Despite Hungary was the most promising country economically in year of joining to EU in 2004, nowadays the country is in the file-closer situation. Hungary’s vulnerability was always well-known, „the global financial crisis has been the external trigger that has led now to a liquidity and credit crunch, the risk of a sudden stop and of a reversal of capital inflows” – according to Nouriel Roubini, the journalist of RGE monitor.
Hungary’s economic increase was only 0,3% in the last year and the levels of government and external debt are still too high. Due to that fact Hungary has been particularly exposed to the global financial crisis. Political and economic life had to answer of course, therefore “to restore investor confidence Hungary adopted a policy of further fiscal adjustment and tighter deficit targets”- readable on the webpage of EU’s press releases. The Convergence Programme is based on the €6.5 billion loan from the European Union, “the programme foresees a continuation of the front-loaded budgetary consolidation strategy, with another important reduction in 2009 to 2.6% of GDP. Thereafter, it plans a more moderate progress towards a deficit of 2.2% in 2011. In view of the recent substantially deteriorated macroeconomic outlook and the related budgetary risks, the government adopted on 15 February an additional corrective package of 0.7% of GDP and slightly revised its 2009 deficit target upwards.”
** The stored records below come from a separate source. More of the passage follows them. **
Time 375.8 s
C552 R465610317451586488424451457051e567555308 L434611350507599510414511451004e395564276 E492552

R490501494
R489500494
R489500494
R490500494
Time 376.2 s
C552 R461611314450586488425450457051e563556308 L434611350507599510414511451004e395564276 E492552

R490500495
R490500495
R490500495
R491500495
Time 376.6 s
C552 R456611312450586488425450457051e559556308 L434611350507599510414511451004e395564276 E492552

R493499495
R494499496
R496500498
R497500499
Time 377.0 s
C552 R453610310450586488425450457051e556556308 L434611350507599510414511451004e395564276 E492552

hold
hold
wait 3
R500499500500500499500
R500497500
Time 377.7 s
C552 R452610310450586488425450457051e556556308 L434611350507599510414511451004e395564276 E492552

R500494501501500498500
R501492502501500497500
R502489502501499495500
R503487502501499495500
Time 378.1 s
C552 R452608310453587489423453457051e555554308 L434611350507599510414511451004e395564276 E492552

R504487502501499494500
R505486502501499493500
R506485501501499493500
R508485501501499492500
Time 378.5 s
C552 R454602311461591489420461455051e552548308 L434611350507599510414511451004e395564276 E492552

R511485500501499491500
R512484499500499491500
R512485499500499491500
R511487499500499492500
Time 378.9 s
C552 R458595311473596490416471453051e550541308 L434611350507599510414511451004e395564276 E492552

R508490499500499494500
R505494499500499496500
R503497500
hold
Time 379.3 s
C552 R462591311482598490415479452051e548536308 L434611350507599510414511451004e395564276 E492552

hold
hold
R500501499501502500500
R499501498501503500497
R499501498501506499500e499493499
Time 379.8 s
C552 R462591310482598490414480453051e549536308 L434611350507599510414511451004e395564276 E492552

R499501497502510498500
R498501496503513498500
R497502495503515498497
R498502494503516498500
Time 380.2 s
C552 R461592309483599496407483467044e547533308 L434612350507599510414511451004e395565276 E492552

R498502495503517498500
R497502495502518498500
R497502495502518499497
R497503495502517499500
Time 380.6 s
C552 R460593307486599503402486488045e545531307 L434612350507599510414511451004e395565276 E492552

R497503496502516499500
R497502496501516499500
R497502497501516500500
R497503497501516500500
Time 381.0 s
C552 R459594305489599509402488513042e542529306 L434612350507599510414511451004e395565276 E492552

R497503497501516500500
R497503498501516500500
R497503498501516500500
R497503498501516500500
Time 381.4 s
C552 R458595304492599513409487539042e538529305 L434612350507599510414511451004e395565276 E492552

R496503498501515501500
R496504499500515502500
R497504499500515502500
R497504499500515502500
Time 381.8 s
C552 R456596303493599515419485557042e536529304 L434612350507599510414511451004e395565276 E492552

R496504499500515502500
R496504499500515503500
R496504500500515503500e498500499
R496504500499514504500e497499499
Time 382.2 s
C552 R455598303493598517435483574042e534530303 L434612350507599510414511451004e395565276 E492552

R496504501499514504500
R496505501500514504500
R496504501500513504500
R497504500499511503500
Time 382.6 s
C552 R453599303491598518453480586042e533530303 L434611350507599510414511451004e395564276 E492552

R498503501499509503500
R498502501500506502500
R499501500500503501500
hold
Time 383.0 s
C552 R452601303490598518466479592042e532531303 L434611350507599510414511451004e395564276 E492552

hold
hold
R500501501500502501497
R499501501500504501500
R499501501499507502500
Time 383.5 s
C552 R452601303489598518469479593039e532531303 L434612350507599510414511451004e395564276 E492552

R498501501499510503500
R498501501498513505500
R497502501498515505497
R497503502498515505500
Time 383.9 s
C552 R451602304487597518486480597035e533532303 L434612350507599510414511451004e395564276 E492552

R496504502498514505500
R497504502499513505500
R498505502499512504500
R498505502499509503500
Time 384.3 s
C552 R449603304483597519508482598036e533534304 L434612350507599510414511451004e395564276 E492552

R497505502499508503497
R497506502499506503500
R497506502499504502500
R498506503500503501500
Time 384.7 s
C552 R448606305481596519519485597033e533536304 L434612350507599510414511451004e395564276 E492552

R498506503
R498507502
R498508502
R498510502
On 16th of February the Hungarian prime minister Ferenc Gyurcsány announced a programme handleing the crisis based on three keystones: reforms in tax-, social- and pension system. The goverment is planning the rising of retiring age (from age 62 to 65) and the cancelling of 13th month pension. Gyurcsany expects bigger employment (from today’s 57% to 65-70%) and he also wants an exact plan how to enter to euro-zone. The prime minister talked about how to pare down Hungary’s expenses as well. Accordingly, the country’s cost has to be 220 billion forints fewer in this year and, this amount will be 550 billion forints in next year, moreover 650 billion forints in 2011.The personal income tax will rise from 18% to 19%, the turnover tax will increase from 20% to 23% and the taxes for alcohol, cigarette and fuel will change with 3-7%. Gyurcsány also has announced that the fall in GDP will be close to 3%. Briefly, Hungary needs an effective action plan immediately: forint is too weak and due to crisis the deficit is about 3-4%. If this programme will pass, it will mean about 200 billion forints saving in this year and, about 550 billion income in 2010.